Terrible schools, absent parents, racism, the decline of manufacturing jobs and a subculture that glorifies swagger over work are cited as causes of the deepening ruin of Black youth. Scholars agree that all these issues must be addressed.
The studies also agree that all the negative trends are associated with poor schooling. In a society where higher education is vital to economic success, programs to help more men enter and succeed in college may hold promise. Scholars call for intensive and innovative efforts to give children a better start, including support for parents and extra schooling for children. They call for teaching skills to prisoners and helping them re-enter society more productively, and for less automatic incarceration for minor offenders. “There’s something very different happening with young Black men, and it’s something we can no longer ignore,” says Ronald Mincy, professor of social work at Columbia and editor of Black Males Left Behind (Urban Institute Press, 2006).
Help for inner city neighborhoods?
While recent studies often go beyond traditional approaches to looking at the plight of Black men, they tend to advocate individual solutions to systemic problems.

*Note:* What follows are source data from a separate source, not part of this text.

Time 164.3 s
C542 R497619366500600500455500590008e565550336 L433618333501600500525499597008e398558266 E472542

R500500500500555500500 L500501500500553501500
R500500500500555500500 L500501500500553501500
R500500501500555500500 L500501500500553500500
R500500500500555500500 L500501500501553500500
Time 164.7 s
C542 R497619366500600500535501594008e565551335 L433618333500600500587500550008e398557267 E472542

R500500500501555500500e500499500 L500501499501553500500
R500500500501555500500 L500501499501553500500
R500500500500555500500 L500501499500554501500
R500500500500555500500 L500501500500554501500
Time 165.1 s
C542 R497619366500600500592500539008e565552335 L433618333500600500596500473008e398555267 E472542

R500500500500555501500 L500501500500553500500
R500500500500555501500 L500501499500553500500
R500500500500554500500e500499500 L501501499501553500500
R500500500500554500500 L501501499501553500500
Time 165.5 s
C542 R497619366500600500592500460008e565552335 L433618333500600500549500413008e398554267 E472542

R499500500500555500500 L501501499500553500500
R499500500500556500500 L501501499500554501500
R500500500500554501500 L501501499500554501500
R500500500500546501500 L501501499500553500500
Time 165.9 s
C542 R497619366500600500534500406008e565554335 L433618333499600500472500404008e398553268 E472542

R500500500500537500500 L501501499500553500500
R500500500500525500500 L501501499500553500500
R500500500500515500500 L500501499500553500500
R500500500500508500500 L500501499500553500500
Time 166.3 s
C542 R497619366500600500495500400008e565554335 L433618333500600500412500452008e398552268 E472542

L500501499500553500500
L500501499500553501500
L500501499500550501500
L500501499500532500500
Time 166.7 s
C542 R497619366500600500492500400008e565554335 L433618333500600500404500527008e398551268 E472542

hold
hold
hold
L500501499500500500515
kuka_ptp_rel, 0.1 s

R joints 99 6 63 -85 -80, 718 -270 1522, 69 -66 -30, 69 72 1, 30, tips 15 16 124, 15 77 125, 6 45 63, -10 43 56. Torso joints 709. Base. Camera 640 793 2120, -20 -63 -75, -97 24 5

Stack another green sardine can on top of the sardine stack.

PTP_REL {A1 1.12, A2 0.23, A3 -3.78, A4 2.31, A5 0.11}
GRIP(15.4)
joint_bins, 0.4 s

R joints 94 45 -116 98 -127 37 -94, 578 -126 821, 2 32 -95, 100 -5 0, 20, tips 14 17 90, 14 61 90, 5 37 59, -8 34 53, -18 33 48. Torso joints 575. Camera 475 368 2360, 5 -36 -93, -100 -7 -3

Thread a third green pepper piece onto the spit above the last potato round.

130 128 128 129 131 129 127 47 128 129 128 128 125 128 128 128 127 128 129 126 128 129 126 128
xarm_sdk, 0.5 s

If one poor Black youth can escape inner city poverty through education, the logic goes, then so can others. In other words, they view concentrated poverty not as systemic in nature, but as a product of individual pathological lifestyles of inner city residents. This reasoning has serious implications for those trying to redevelop inner city neighborhoods without displacing current residents.
The new wave of studies doesn’t accommodate the reality of sprawling land use patterns in American metro areas. In the US, federal, state and local government policies ensure that the best housing, education and employment opportunities are in the suburbs. As development moves relentlessly outward, the centers of metropolitan areas deteriorate. Core cities suffer from both a diminished tax base due to population and business losses and the burgeoning costs of attempting to meet the increasing needs of poor residents.
Essentially, the needs of poor communities of color are subordinated to the needs of more affluent White suburbs. Urban planners, policy makers and others trying to revitalize city neighborhoods without gentrification need analyses that recognize the link between concentrated poverty and the institutional policies that have created and perpetuated this subordination. While recent studies add substantially to our sociological and economic understanding of inner city lifestyles, they ignore the dynamics of metropolitan growth.
As urban scholar John Powell of Ohio State notes, “Studies that fail to account for the intersection of poverty and race and its impact on the entire metropolitan area simply repackage and recycle old and disappointing attempts at urban reform.”
Information on new scholarly studies of young African-American men is excerpted from “Plight Deepens for Black Men, Studies Warn: Growing Disconnection From the Mainstream” by Erik Eckholm, New York Times, March 20, 2006.